Hacking enthusiast, Avishai Efrat of cybersecurity website, Wizcase has discovered a security breach on Heyyo, a mobile dating app based in Turkey. The breach resulted in the exposure of user data which included GPS location, links to social media profiles, photographs, phone numbers, smartphone details, sexual preferences, messages, and many others and affected an estimated 77,000 registered users from Turkey, Brazil, USA, Africa, Germany, Portugal, and Spain.
Our team was able to access a database of over 70,000 users from around the world through an unsecured Elasticsearch engine. The majority of affected users are based in Turkey, but there’s also a significant number from the U.S and Brazil, which is over one-fifth of their user base.
Despite this breach, it appears the app is still garnering more users - with a 7.7% increase of users, growing from a registered 71,769 to 71,921 in countries around the world.
This is quickly becoming a trend with other dating platforms like Ashley Madison, Grindr, Luscious and others being hacked and compromising user data.
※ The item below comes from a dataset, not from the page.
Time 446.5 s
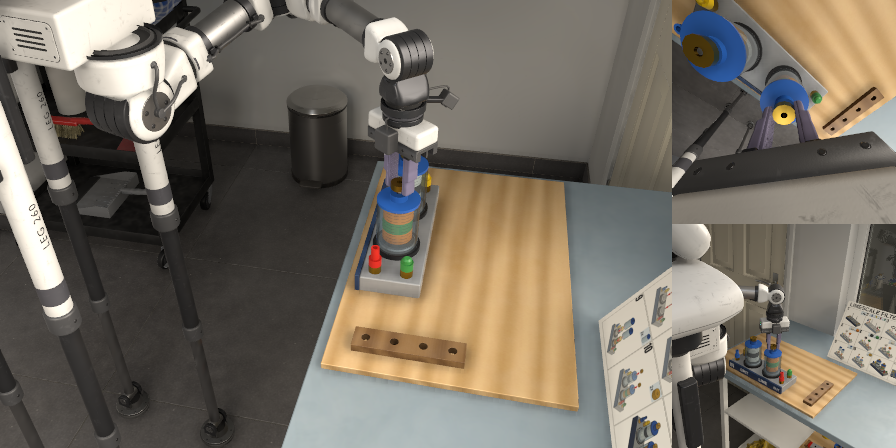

This Heyyo leak was discovered on an Elasticsearch engine which has rather lax security precautions and requires no authentication or password on its default system, it held the records and had over 600 MB of data present, which in the wrong hands could be used in a variety of criminal endeavours.
Cybersecurity researchers have said the breach has affected user privacy a great deal, opening them up to a number of cyberattacks including scamming, identity theft, catfishing, phishing, blackmail, as well as more physical threats like sexual harrassment and hate crimes.
When contacted about the leak, Heyyo were unable to deliver a prompt response -only responding after a week. However, since news of the breach broke, the appropriate authorities and Turkey’s Computer Emergency Response team(CERT) were alerted, and the compromised server taken down. It is unclear at this time if any cybercriminals or bodies were able to gain entry to data on the server.
Following this, users are advised to be vigilant about their online security and report any suspicious activities. As scammers could use user identities online, it would be prudent to practice more safe online activities, change passwords regularly to protect social media and email accounts that could have been accessed.
Sharing personal information such as accurate location, photographs, financial data and family details with people met online is a huge blunder which in many instances both past and present are used as leverage by criminal entities to intimidate and extort people.